L'Italia è un paese in cui si lavorava nell'industria borghigiana ben prima che il vapore e le macchine facessero esplodere la rivoluzione industriale inglese. Il suo territorio è disegnato dalle città, come ben raccontò il borghese rivoluzionario Cattaneo, e queste furono sede d'industria, fonte di commercio, gelose della propria identità e dei propri interessi sino alla guerra. Guerra l'una contro l'altra, ma soprattutto contro il feudalesimo rappresentato dall'imperatore. Fu questa la matrice della civiltà urbana moderna: Milano ebbe la prima guerra civile tra classi cittadine nel 1057. I grandi canali d'irrigazione, simbolo della florida agricoltura lombarda, modello per il mondo successivo, furono tracciati e scavati dai Comuni subito dopo essersi liberati dal Barbarossa nel 1176. Bologna comprò i servi, liberandoli, nel 1276 e Firenze vide la prima rivolta propriamente operaia nel 1378.

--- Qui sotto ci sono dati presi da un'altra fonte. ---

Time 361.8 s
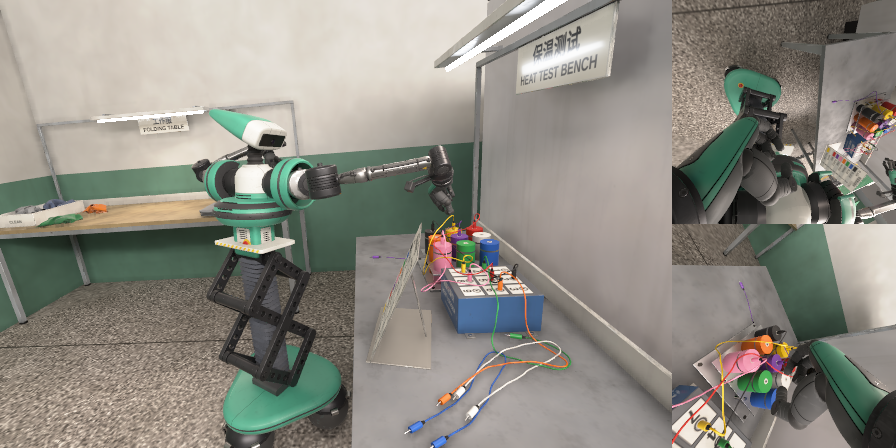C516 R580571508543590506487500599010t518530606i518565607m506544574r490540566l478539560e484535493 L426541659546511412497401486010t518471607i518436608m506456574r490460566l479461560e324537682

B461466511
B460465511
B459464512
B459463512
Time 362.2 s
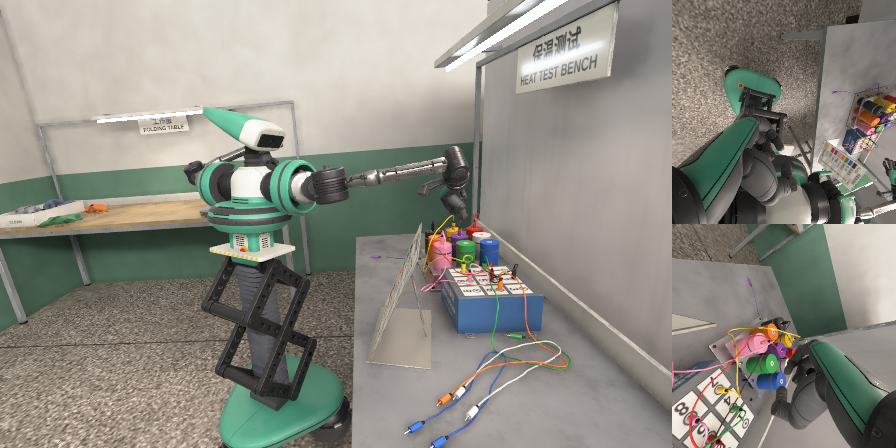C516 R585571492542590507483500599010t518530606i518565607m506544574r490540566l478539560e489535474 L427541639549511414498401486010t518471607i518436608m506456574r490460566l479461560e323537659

Le città erano libere. Furono struttura portante del nascente capitalismo. Ogni borgo, grande o piccolo, era una comunità operosa e produttiva che, tramite le fiere, era legato alle altre comunità molto più di quanto s'immagini oggi. Non erano isole, ma parte di un tessuto che riempiva il territorio svuotato dalla caduta dell'impero e dai regni barbari. Queste comunità non sono riproducibili oggi. Né in un borgo né tantomeno in un intero territorio, come vorrebbero alcuni teorici del capitalismo sostenibile. Fallirono in passato esperimenti ben più vasti di quello del borgo umbro, e i reiterati tentativi hanno dato luogo ad una letteratura molto vasta. E' il carattere dominante che stabilisce la vita di una comunità, e se domina il capitalismo, essa sarà capitalistica in pieno o non sarà affatto. Nonostante tutto, l'uomo ci riprova in continuazione, segno che il suo essere sociale e comunitario, anche se annichilito dal capitalismo, sente un irresistibile richiamo.

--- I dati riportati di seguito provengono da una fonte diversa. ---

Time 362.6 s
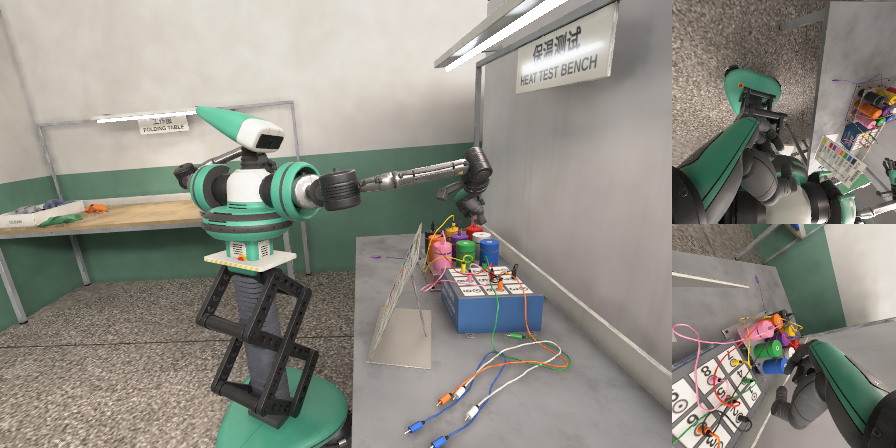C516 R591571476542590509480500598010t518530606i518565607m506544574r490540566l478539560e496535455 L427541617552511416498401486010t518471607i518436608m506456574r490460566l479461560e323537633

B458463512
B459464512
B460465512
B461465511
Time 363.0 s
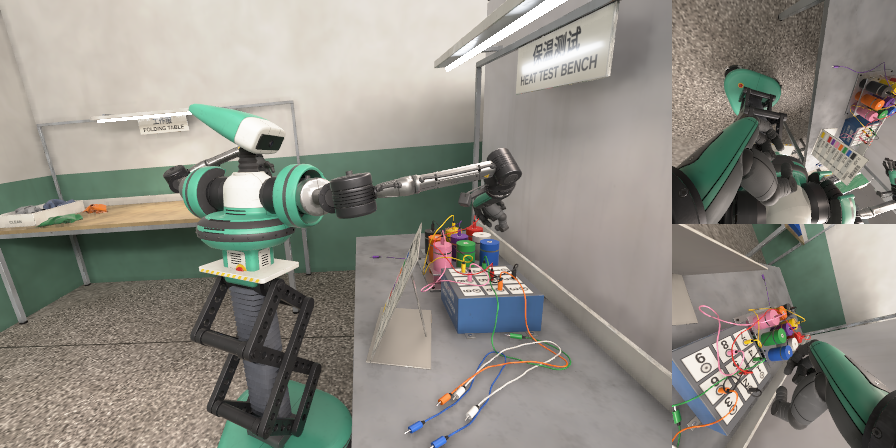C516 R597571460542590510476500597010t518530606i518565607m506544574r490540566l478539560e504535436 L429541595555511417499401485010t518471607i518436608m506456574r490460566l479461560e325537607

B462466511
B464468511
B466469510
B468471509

Sociologi e antropologi hanno qualche problema nella definizione di comunità: gli insiemi umani hanno contorni troppo sfumati e sovrapposti. Ma di comunistiche ne esistettero sempre, da quelle dei buddisti a quelle degli esseni, dalle rivolte eretiche alle unità produttive dei cistercensi, fino ai fenomeni d'oggi. Utopie comunistiche furono immaginate da filosofi e scienziati per molti secoli, finché il capitalismo uccise l'utopia cancellando il concetto stesso di comunità. Invece dell'utopia, l'industria produsse tentativi pratici. Owen, per esempio, si occupò, all'inizio dell'800, di un vasto esperimento sociale nella comunità produttiva di New Lanark. Nel corso di quel secolo, in tutta Europa, gli stessi capitalisti diedero spesso vita a strutture produttive e abitative improntate a metodi comunitari, di tipo paternalistico e socialisteggiante, adottando a volte notevoli soluzioni architettoniche e urbanistiche. L'America fu il vivaio più fecondo di convivenze in comunità di beni; lo stesso Owen vi fondò la "colonia socialista" di New Harmony nel 1826.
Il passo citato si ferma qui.